Mitglied
- Beitritt
- 06.10.2002
- Beiträge
- 80
Zwei Haufen Mensch
Nacht.
Regen pladdert auf raues staubiges Kopfsteinpflaster. Da stehen zwei Menschen. Streiten. Man sieht wie Regentropfen um die erhitzen Gesichter wirbeln. Die Stimmen werden verschluckt im dröhnenden Getöse herabfallenden Wassers. Donner brüllt. Der Himmel ist erschreckend grau. Gegen die bedrohliche Masse heben sich schemenhaft braune Blätter herbstlich müder Bäume ab.
Wind trägt schwarz scheinendes Wasser aus den Wolken in alle Richtungen und Ecken. Die beiden Menschen stehen im Lichtkegel einer trüb scheinenden Straßenlaterne.
Bekämpfen sich mit Worten, schleudern ihre Stimmen hin und her und wirken so winzig, unwichtig, klein in dieser unfreundlich stürmenden Welt.
Zwei Figuren, voll rauschenden Blutes, die mit ihren zerbrechlichen Körpern all das herausschreien, was sie mit Worten nicht erfassen können. Wie ein irrwitziger Tanz wirken ihre verzweifelten Gesten.
Spannung zittert zwischen den rasenden Regentropfen. Die heißen Körper dampfen unter gespannten Bewegungen.
Langsam schwindet die Energie, alles ist herausgeschleudert und mit dem Regen zu Boden geworfen worden. Die Köpfe sind leer, ohne Gedanken. Endlich erstarren die beiden Menschen.

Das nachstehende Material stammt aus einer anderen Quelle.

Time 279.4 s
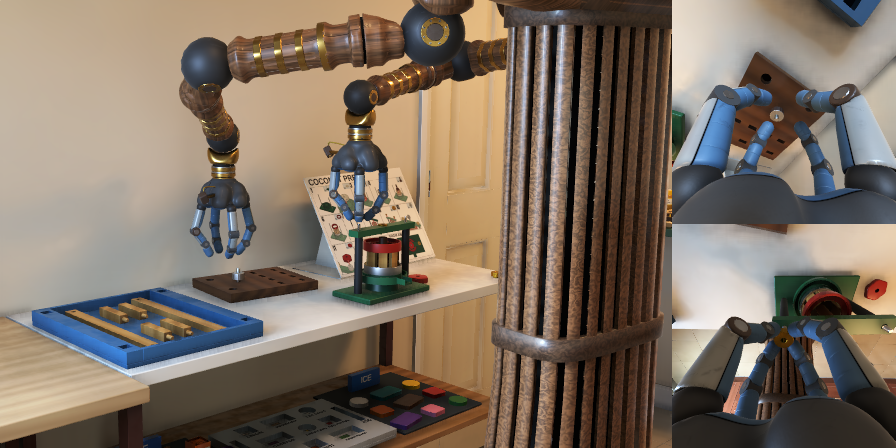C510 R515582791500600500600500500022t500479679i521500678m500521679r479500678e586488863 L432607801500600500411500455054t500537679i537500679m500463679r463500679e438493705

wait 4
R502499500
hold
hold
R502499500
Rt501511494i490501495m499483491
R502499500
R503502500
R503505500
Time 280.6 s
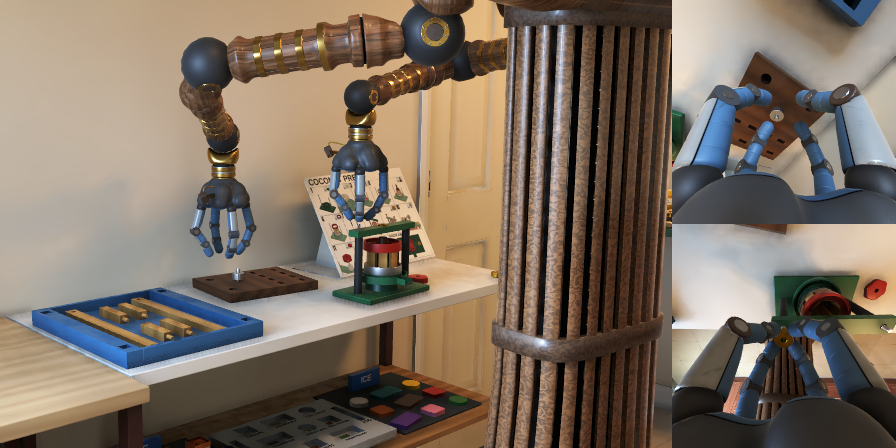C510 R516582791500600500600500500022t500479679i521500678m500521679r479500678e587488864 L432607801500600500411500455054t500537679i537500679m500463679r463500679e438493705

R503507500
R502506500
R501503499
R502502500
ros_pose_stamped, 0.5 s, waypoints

Das Leben findet um sie herum statt. Eine Moment stiller, leerer Bewegungslosigkeit.
Langsam erst kehrt das Denken zurück in dieKöpfe. Die Kraft reicht nicht aus, um sich allein auf den Beinen zu halten. Die beiden zerbrechlichen Figuren fallen, gefällten Bäumen gleich aufeinander zu, halten sich, stehen wie zwei Karten eines Kartenhauses. Jeden Moment kann ein Luftzug sie umwerfen und zu Boden ringen.

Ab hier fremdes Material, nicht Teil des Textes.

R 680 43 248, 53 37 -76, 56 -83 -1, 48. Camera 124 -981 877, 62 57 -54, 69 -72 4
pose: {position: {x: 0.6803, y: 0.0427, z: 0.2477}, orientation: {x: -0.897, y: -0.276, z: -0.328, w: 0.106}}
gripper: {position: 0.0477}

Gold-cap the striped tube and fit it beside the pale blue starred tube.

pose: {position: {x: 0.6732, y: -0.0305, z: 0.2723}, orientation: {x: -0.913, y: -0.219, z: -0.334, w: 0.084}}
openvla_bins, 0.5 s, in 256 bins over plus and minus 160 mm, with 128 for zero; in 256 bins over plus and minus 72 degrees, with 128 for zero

Der Sturm reißt an ihnen, zerrt sie herunter. Sie gehen in die Knie. Das harte Kopfsteinpflaster fängt sie auf.
Da liegen sie. Zwei ineinander verkeilte Haufen Mensch. Ertrinken im über sie hereinbrechenden Denken. Klammern, sinken, versuchen sich zu retten.
Das Ufer ist längst außer Sicht.
Zeit fließt. Stumpfe Helligkeit schleicht sich in die erwachende Welt. Zwei Menschen werden aus einem tosenden Gedankenozean in die Realität gespült. Sie finden sich zusammengekauert, ineinander verschlungen auf Kopfsteinpflaster kniend.
Es ist nichts brauchbares an Emotionen übrig. Aller verzweifelter Hass ist undeutlich wabernder Nähe gewichen.
Zwei zerbrechliche Figuren, die weder sich, noch die Welt verstehen und ebensowenig von der Welt verstanden werden.
Letzendlich trennt sie ein ganzes Leben.